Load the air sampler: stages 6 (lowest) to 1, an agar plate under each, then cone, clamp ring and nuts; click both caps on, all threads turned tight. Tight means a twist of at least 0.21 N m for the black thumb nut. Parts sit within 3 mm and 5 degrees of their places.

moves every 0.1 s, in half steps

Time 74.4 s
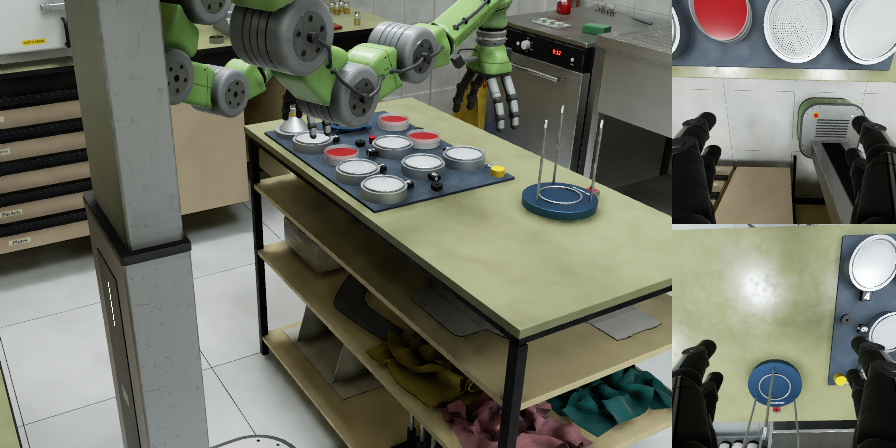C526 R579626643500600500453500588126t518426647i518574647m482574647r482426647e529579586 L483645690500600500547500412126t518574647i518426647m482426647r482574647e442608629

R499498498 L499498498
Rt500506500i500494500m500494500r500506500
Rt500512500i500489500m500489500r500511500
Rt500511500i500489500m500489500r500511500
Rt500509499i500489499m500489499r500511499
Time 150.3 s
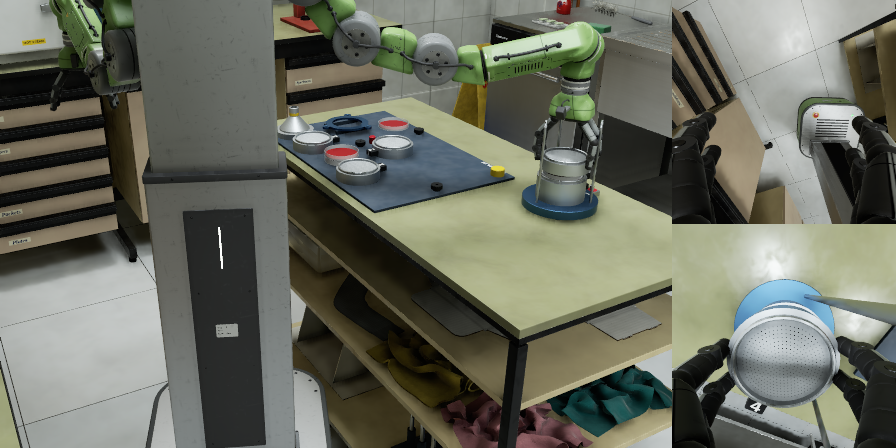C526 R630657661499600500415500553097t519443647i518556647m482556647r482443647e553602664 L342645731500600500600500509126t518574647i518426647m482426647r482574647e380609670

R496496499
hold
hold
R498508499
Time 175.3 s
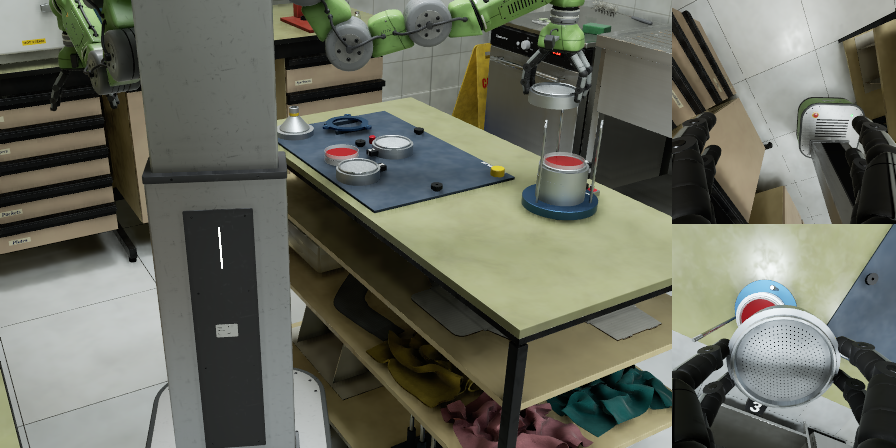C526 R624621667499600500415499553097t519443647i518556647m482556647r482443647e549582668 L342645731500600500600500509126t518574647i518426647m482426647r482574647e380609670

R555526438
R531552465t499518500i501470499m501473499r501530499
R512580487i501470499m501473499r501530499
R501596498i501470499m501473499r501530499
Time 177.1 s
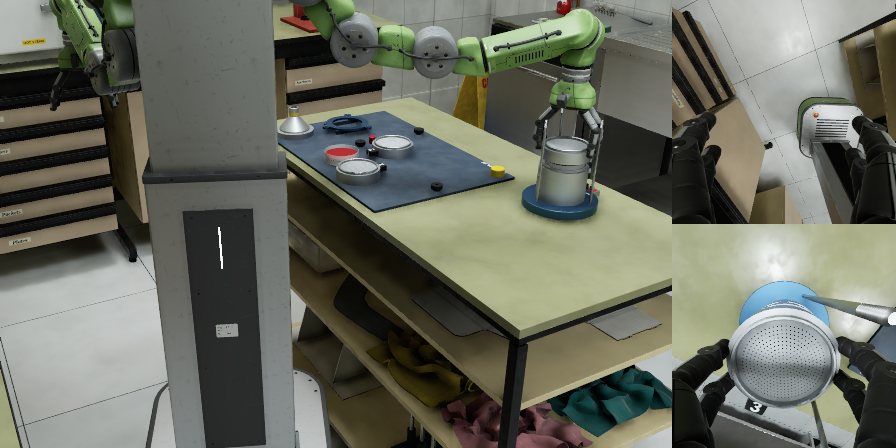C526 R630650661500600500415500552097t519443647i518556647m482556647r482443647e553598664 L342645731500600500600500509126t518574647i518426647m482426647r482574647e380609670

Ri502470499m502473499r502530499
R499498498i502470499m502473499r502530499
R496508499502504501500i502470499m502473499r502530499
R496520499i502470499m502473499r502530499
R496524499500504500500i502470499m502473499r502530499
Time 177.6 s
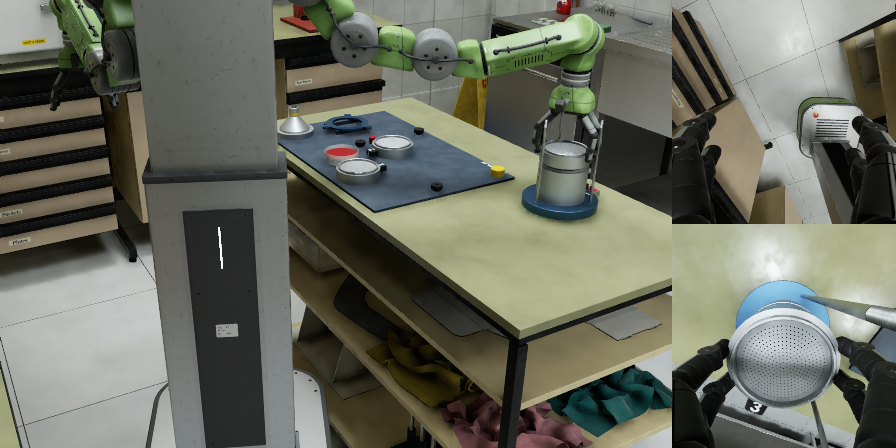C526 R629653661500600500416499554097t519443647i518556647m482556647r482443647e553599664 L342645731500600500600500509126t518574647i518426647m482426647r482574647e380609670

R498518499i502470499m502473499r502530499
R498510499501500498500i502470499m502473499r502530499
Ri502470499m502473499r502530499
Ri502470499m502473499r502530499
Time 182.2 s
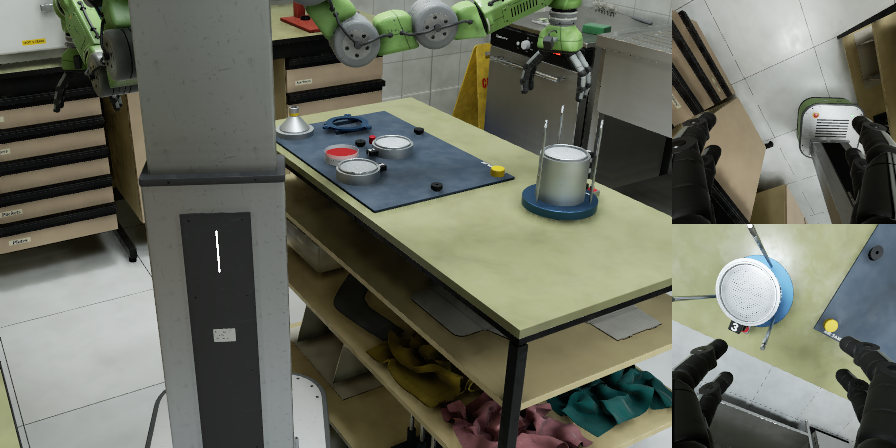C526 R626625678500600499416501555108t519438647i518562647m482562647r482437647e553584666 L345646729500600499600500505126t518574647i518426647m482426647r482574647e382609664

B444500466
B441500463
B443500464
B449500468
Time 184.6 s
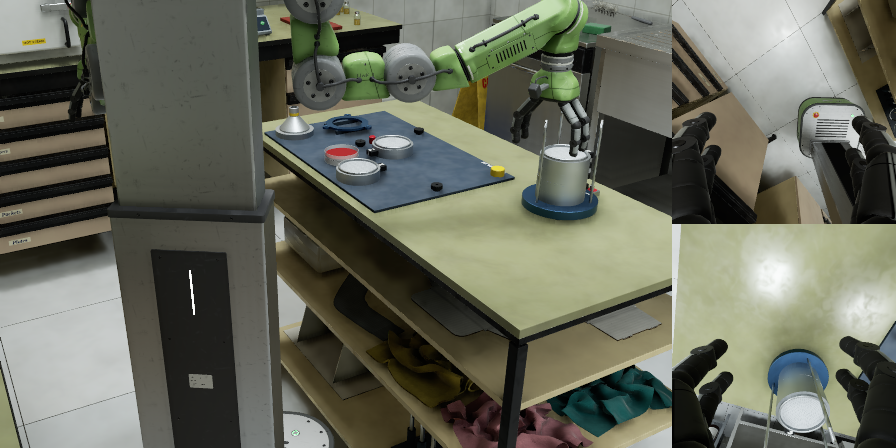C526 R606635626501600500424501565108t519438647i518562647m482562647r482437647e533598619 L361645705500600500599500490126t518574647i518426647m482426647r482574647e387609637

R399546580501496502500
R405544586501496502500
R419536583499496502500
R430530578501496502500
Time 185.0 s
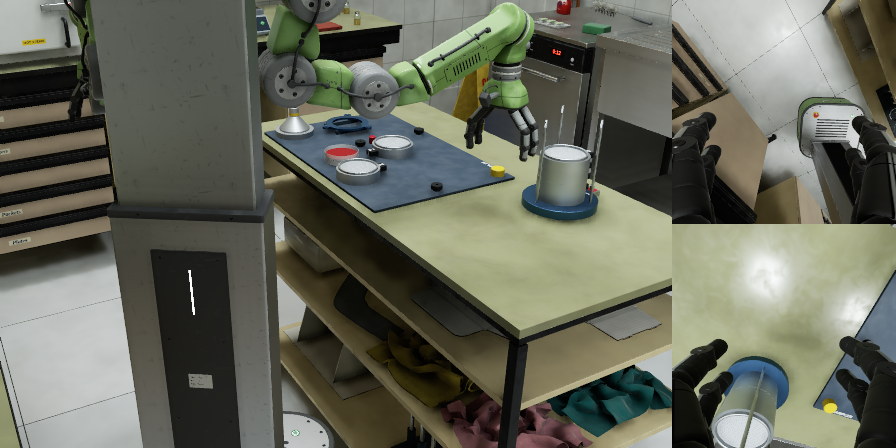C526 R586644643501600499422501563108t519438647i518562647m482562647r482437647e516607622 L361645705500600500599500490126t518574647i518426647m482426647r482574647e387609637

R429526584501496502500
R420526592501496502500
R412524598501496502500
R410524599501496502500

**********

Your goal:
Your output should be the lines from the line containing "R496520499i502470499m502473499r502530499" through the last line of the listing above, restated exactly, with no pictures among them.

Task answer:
R496520499i502470499m502473499r502530499
R496524499500504500500i502470499m502473499r502530499
Time 177.6 s
C526 R629653661500600500416499554097t519443647i518556647m482556647r482443647e553599664 L342645731500600500600500509126t518574647i518426647m482426647r482574647e380609670

R498518499i502470499m502473499r502530499
R498510499501500498500i502470499m502473499r502530499
Ri502470499m502473499r502530499
Ri502470499m502473499r502530499
Time 182.2 s
C526 R626625678500600499416501555108t519438647i518562647m482562647r482437647e553584666 L345646729500600499600500505126t518574647i518426647m482426647r482574647e382609664

B444500466
B441500463
B443500464
B449500468
Time 184.6 s
C526 R606635626501600500424501565108t519438647i518562647m482562647r482437647e533598619 L361645705500600500599500490126t518574647i518426647m482426647r482574647e387609637

R399546580501496502500
R405544586501496502500
R419536583499496502500
R430530578501496502500
Time 185.0 s
C526 R586644643501600499422501563108t519438647i518562647m482562647r482437647e516607622 L361645705500600500599500490126t518574647i518426647m482426647r482574647e387609637

R429526584501496502500
R420526592501496502500
R412524598501496502500
R410524599501496502500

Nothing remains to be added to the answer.